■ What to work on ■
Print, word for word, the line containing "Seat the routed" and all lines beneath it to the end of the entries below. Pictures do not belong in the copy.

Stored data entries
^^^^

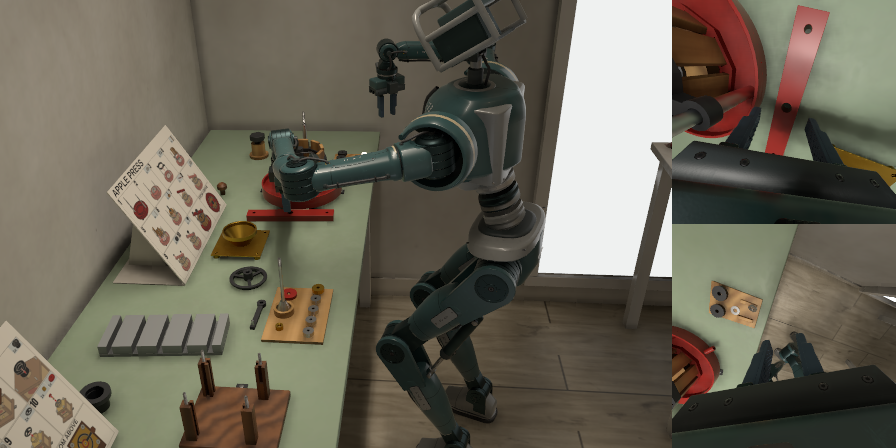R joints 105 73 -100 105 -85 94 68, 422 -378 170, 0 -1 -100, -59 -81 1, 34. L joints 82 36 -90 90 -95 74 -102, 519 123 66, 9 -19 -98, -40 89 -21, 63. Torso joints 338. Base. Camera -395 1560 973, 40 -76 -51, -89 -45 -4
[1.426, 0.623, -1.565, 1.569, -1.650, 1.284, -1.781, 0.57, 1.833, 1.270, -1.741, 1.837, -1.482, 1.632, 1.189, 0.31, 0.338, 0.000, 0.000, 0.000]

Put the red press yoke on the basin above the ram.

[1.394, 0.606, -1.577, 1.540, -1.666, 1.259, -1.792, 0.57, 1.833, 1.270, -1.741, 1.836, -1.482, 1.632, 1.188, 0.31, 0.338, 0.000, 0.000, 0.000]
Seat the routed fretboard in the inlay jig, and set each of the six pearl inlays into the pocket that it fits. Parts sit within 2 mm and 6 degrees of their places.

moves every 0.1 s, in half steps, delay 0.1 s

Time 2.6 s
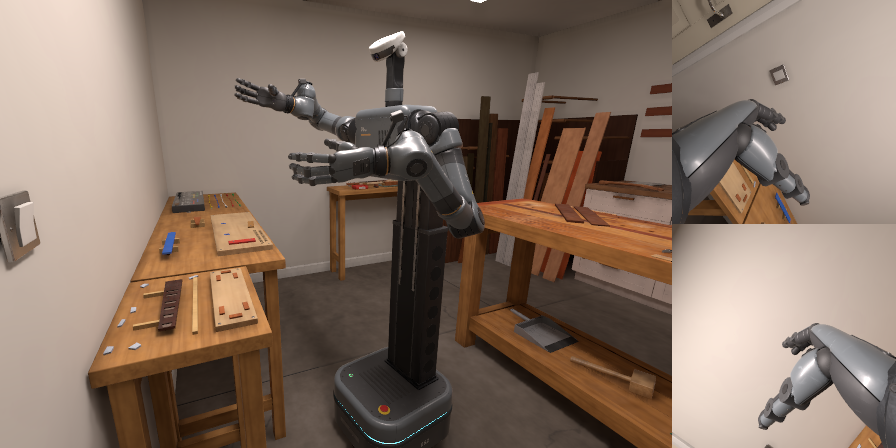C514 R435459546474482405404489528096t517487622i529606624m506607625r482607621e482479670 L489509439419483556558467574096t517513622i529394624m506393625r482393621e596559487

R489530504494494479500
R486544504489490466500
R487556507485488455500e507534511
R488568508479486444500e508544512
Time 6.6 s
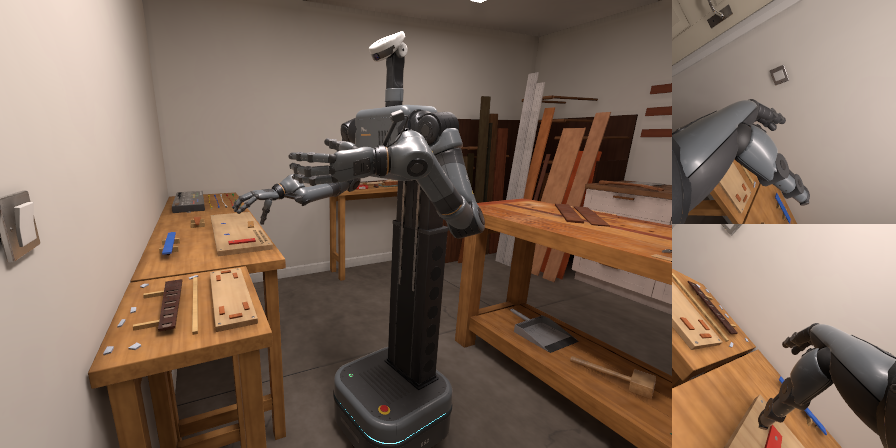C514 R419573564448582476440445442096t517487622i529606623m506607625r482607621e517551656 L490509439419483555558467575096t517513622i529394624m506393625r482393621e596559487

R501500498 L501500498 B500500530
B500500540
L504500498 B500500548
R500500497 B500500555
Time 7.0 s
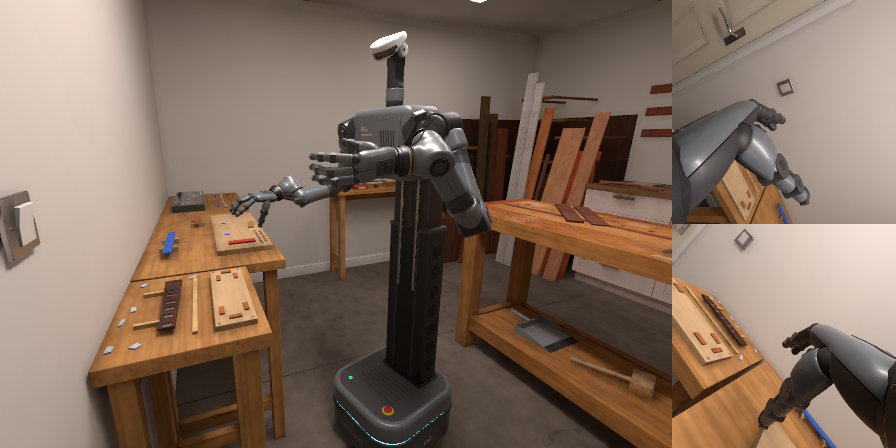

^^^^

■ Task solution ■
Seat the routed fretboard in the inlay jig, and set each of the six pearl inlays into the pocket that it fits. Parts sit within 2 mm and 6 degrees of their places.

moves every 0.1 s, in half steps, delay 0.1 s

Time 2.6 s
C514 R435459546474482405404489528096t517487622i529606624m506607625r482607621e482479670 L489509439419483556558467574096t517513622i529394624m506393625r482393621e596559487

R489530504494494479500
R486544504489490466500
R487556507485488455500e507534511
R488568508479486444500e508544512
Time 6.6 s
C514 R419573564448582476440445442096t517487622i529606623m506607625r482607621e517551656 L490509439419483555558467575096t517513622i529394624m506393625r482393621e596559487

R501500498 L501500498 B500500530
B500500540
L504500498 B500500548
R500500497 B500500555
Time 7.0 s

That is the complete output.